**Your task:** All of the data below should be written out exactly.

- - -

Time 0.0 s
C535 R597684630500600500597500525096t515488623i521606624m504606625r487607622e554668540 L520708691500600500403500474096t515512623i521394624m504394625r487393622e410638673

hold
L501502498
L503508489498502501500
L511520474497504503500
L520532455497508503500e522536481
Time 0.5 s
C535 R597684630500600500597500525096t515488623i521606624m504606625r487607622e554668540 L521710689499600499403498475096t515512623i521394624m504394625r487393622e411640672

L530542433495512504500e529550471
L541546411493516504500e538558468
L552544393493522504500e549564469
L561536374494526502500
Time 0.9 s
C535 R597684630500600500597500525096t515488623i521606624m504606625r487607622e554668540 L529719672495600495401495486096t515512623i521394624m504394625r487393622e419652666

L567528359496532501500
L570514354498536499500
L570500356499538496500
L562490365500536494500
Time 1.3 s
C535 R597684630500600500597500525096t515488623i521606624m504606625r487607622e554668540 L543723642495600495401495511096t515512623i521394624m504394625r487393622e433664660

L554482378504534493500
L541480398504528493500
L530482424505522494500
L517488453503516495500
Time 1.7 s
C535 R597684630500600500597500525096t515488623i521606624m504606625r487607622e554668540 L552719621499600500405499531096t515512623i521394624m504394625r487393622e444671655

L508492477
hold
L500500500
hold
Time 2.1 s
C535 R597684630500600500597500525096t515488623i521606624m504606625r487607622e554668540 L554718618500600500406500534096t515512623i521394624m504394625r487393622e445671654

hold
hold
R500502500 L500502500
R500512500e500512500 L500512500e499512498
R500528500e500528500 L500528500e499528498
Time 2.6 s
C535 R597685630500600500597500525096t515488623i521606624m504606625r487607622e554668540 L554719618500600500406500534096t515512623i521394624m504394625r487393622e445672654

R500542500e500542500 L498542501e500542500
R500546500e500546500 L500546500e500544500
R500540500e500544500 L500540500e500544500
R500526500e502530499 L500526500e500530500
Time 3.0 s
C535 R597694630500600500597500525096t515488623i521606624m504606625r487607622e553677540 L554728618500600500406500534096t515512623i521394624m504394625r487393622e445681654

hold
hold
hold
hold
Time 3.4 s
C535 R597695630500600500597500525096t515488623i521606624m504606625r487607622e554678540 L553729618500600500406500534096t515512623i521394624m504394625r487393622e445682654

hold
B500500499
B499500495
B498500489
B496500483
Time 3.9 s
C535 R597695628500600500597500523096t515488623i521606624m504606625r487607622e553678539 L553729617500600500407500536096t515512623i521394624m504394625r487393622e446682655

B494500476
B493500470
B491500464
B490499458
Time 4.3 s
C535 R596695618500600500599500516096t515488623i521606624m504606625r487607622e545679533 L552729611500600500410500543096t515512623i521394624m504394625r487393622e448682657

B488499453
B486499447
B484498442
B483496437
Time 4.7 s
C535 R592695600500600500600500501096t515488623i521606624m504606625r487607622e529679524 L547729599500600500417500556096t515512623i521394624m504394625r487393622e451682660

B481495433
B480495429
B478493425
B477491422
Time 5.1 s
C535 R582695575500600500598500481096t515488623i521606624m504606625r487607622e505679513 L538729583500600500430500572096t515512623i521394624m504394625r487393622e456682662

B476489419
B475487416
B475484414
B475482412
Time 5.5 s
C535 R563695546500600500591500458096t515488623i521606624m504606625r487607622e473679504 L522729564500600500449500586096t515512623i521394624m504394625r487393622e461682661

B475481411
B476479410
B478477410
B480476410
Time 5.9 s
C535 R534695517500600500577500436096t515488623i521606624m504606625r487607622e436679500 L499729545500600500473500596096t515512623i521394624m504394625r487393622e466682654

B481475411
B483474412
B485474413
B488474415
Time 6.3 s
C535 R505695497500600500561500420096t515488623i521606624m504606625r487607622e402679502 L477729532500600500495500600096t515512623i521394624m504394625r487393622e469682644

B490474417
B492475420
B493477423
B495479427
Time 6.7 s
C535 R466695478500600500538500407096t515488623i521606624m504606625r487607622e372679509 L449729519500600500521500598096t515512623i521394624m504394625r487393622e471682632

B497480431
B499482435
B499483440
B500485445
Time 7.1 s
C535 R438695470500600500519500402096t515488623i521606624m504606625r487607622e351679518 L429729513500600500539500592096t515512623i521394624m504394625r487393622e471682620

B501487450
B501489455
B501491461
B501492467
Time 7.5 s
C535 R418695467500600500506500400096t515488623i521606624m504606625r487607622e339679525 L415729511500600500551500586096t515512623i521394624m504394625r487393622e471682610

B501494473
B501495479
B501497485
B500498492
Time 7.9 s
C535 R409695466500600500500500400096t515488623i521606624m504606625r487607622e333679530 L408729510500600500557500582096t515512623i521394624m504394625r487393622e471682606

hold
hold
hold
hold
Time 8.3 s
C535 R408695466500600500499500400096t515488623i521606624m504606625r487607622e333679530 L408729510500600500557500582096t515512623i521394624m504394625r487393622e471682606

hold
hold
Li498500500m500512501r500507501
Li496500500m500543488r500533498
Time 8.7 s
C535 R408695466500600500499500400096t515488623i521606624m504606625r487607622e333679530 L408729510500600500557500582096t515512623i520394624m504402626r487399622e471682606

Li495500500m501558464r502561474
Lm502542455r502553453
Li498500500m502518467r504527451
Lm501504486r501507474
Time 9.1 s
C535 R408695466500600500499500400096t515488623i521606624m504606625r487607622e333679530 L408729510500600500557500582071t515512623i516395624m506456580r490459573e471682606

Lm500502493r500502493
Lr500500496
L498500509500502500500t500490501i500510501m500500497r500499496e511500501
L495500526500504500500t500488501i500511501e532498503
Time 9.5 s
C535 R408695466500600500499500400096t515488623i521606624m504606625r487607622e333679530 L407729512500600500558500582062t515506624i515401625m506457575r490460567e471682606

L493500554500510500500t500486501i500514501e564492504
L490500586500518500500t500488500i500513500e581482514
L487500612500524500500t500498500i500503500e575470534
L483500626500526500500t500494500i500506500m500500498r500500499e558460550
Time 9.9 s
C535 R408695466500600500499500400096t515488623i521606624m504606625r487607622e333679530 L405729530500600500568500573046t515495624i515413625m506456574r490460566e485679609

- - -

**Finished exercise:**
Time 0.0 s
C535 R597684630500600500597500525096t515488623i521606624m504606625r487607622e554668540 L520708691500600500403500474096t515512623i521394624m504394625r487393622e410638673

hold
L501502498
L503508489498502501500
L511520474497504503500
L520532455497508503500e522536481
Time 0.5 s
C535 R597684630500600500597500525096t515488623i521606624m504606625r487607622e554668540 L521710689499600499403498475096t515512623i521394624m504394625r487393622e411640672

L530542433495512504500e529550471
L541546411493516504500e538558468
L552544393493522504500e549564469
L561536374494526502500
Time 0.9 s
C535 R597684630500600500597500525096t515488623i521606624m504606625r487607622e554668540 L529719672495600495401495486096t515512623i521394624m504394625r487393622e419652666

L567528359496532501500
L570514354498536499500
L570500356499538496500
L562490365500536494500
Time 1.3 s
C535 R597684630500600500597500525096t515488623i521606624m504606625r487607622e554668540 L543723642495600495401495511096t515512623i521394624m504394625r487393622e433664660

L554482378504534493500
L541480398504528493500
L530482424505522494500
L517488453503516495500
Time 1.7 s
C535 R597684630500600500597500525096t515488623i521606624m504606625r487607622e554668540 L552719621499600500405499531096t515512623i521394624m504394625r487393622e444671655

L508492477
hold
L500500500
hold
Time 2.1 s
C535 R597684630500600500597500525096t515488623i521606624m504606625r487607622e554668540 L554718618500600500406500534096t515512623i521394624m504394625r487393622e445671654

hold
hold
R500502500 L500502500
R500512500e500512500 L500512500e499512498
R500528500e500528500 L500528500e499528498
Time 2.6 s
C535 R597685630500600500597500525096t515488623i521606624m504606625r487607622e554668540 L554719618500600500406500534096t515512623i521394624m504394625r487393622e445672654

R500542500e500542500 L498542501e500542500
R500546500e500546500 L500546500e500544500
R500540500e500544500 L500540500e500544500
R500526500e502530499 L500526500e500530500
Time 3.0 s
C535 R597694630500600500597500525096t515488623i521606624m504606625r487607622e553677540 L554728618500600500406500534096t515512623i521394624m504394625r487393622e445681654

hold
hold
hold
hold
Time 3.4 s
C535 R597695630500600500597500525096t515488623i521606624m504606625r487607622e554678540 L553729618500600500406500534096t515512623i521394624m504394625r487393622e445682654

hold
B500500499
B499500495
B498500489
B496500483
Time 3.9 s
C535 R597695628500600500597500523096t515488623i521606624m504606625r487607622e553678539 L553729617500600500407500536096t515512623i521394624m504394625r487393622e446682655

B494500476
B493500470
B491500464
B490499458
Time 4.3 s
C535 R596695618500600500599500516096t515488623i521606624m504606625r487607622e545679533 L552729611500600500410500543096t515512623i521394624m504394625r487393622e448682657

B488499453
B486499447
B484498442
B483496437
Time 4.7 s
C535 R592695600500600500600500501096t515488623i521606624m504606625r487607622e529679524 L547729599500600500417500556096t515512623i521394624m504394625r487393622e451682660

B481495433
B480495429
B478493425
B477491422
Time 5.1 s
C535 R582695575500600500598500481096t515488623i521606624m504606625r487607622e505679513 L538729583500600500430500572096t515512623i521394624m504394625r487393622e456682662

B476489419
B475487416
B475484414
B475482412
Time 5.5 s
C535 R563695546500600500591500458096t515488623i521606624m504606625r487607622e473679504 L522729564500600500449500586096t515512623i521394624m504394625r487393622e461682661

B475481411
B476479410
B478477410
B480476410
Time 5.9 s
C535 R534695517500600500577500436096t515488623i521606624m504606625r487607622e436679500 L499729545500600500473500596096t515512623i521394624m504394625r487393622e466682654

B481475411
B483474412
B485474413
B488474415
Time 6.3 s
C535 R505695497500600500561500420096t515488623i521606624m504606625r487607622e402679502 L477729532500600500495500600096t515512623i521394624m504394625r487393622e469682644

B490474417
B492475420
B493477423
B495479427
Time 6.7 s
C535 R466695478500600500538500407096t515488623i521606624m504606625r487607622e372679509 L449729519500600500521500598096t515512623i521394624m504394625r487393622e471682632

B497480431
B499482435
B499483440
B500485445
Time 7.1 s
C535 R438695470500600500519500402096t515488623i521606624m504606625r487607622e351679518 L429729513500600500539500592096t515512623i521394624m504394625r487393622e471682620

B501487450
B501489455
B501491461
B501492467
Time 7.5 s
C535 R418695467500600500506500400096t515488623i521606624m504606625r487607622e339679525 L415729511500600500551500586096t515512623i521394624m504394625r487393622e471682610

B501494473
B501495479
B501497485
B500498492
Time 7.9 s
C535 R409695466500600500500500400096t515488623i521606624m504606625r487607622e333679530 L408729510500600500557500582096t515512623i521394624m504394625r487393622e471682606

hold
hold
hold
hold
Time 8.3 s
C535 R408695466500600500499500400096t515488623i521606624m504606625r487607622e333679530 L408729510500600500557500582096t515512623i521394624m504394625r487393622e471682606

hold
hold
Li498500500m500512501r500507501
Li496500500m500543488r500533498
Time 8.7 s
C535 R408695466500600500499500400096t515488623i521606624m504606625r487607622e333679530 L408729510500600500557500582096t515512623i520394624m504402626r487399622e471682606

Li495500500m501558464r502561474
Lm502542455r502553453
Li498500500m502518467r504527451
Lm501504486r501507474
Time 9.1 s
C535 R408695466500600500499500400096t515488623i521606624m504606625r487607622e333679530 L408729510500600500557500582071t515512623i516395624m506456580r490459573e471682606

Lm500502493r500502493
Lr500500496
L498500509500502500500t500490501i500510501m500500497r500499496e511500501
L495500526500504500500t500488501i500511501e532498503
Time 9.5 s
C535 R408695466500600500499500400096t515488623i521606624m504606625r487607622e333679530 L407729512500600500558500582062t515506624i515401625m506457575r490460567e471682606

L493500554500510500500t500486501i500514501e564492504
L490500586500518500500t500488500i500513500e581482514
L487500612500524500500t500498500i500503500e575470534
L483500626500526500500t500494500i500506500m500500498r500500499e558460550
Time 9.9 s
C535 R408695466500600500499500400096t515488623i521606624m504606625r487607622e333679530 L405729530500600500568500573046t515495624i515413625m506456574r490460566e485679609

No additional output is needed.